Chris Nyman: It’s time to suspend the dividend

65

By CHRIS NYMAN

The “illusion of truth effect” is the tendency to believe false information to be correct after repeated exposure.

Many may also be familiar with “Stockholm Syndrome,” where victims sympathize with their captors after prolonged exposure to stress and propaganda.

The people of Alaska, regrettably in my lifetime, are suffering from these effects in a way that threatens to destroy the very fabric of the institution we call the State of Alaska.

The trickle-down effect of that is to destroy our economy, our ability to make a living, and the social welfare of our lives.

Here is a summary of the most popular misconceptions:

  1. You are “owed” a Permanent Fund dividend.
  2. The dividend is “the people’s money.”
  3. Reducing or eliminating the dividend is a “tax.”
  4. The dividend is a beneficial boost to the economy.
  5. Reducing the dividend is unfair to low-income Alaskans.

The reason I focus this column on the dividend is because it has singularly been the obstacle to creating a sustainable Alaska State budget for the past decade.

The old axiom that “government will spend every cent it can get its hands on” seems to be very accurate whether it is New York, California, or Alaska and even most notably the United States Congress. There will always be the temptation to borrow from the future for the benefit of the current generation.

In Alaska, the Legislature has drained every reserve account it can get its hands on for the past 10 years to prop up unsustainable deficit spending. The Legislature has even decided to drain the Constitutional Budget Reserve (which requires a 3⁄4 majority) instead of over-drawing the Permanent Fund Earnings Reserve Account (which only requires a simple majority).

To add insult to injury, the Legislature seems to have the opinion it does not have to observe the will, or plain text, of the state constitutional requirement to re-pay funds “borrowed” from the Constitutional Budget Reserve.

Keep in mind that up to 75% of all mineral lease rentals, royalties, royalty sale proceeds, federal mineral revenue sharing payments and bonuses received by the State… (paraphrasing Article 9, Paragraph 15 Alaska Constitution) has already been consumed by our State government over the past 40 years. The other 25% was deposited into the Permanent Fund corpus and thank goodness for that.

For most of that 40 years, the dividend was affordable, as State oil income exceeded the cost of State government. Thus the surplus was available as a “true dividend.”
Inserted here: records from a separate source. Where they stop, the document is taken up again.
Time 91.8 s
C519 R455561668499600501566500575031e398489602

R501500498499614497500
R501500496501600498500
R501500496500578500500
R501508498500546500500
That changed 10 years ago, and one could argue six years ago when Bill Walker vetoed half the dividend and the Legislature essentially began to reduce the dividend each year and observe a percent of market value strategy for drawing from the Permanent Fund.
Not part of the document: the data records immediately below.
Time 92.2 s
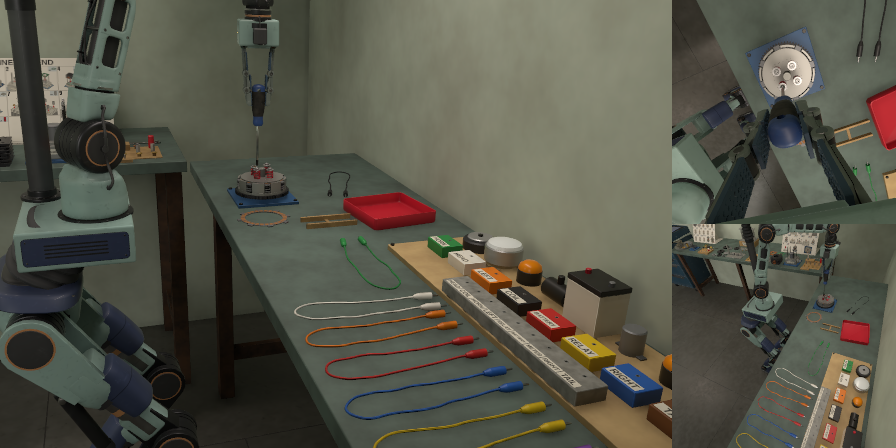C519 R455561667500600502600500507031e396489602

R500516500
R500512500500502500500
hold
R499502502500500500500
Despite this laudable effort, the Legislature continued to deficit-spend by raiding the Constitutional Budget Reserve. Today we are at a point where we cannot afford any Dividend without over-drawing from the Permanent Fund.
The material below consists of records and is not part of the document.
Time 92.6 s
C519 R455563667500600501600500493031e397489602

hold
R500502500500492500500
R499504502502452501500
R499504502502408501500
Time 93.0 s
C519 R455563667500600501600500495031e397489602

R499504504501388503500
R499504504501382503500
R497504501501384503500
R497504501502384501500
Other repercussions from deficit dividends are the minimization of our Capital Budget, out inability to pay off the oil tax credits, and our inability to build back our budget reserve account – the Constitutional Budget Reserve.

Now is the perfect time to suspend the dividend indefinitely. With the pandemic and economic reset we are experiencing – federal aid is expected to be over $5 billion, (5 times the impact of the dividend).

We cannot afford to pay deficit dividends. It’s not an illusion.

Chris Nyman writes occasionally for Must Read Alaska.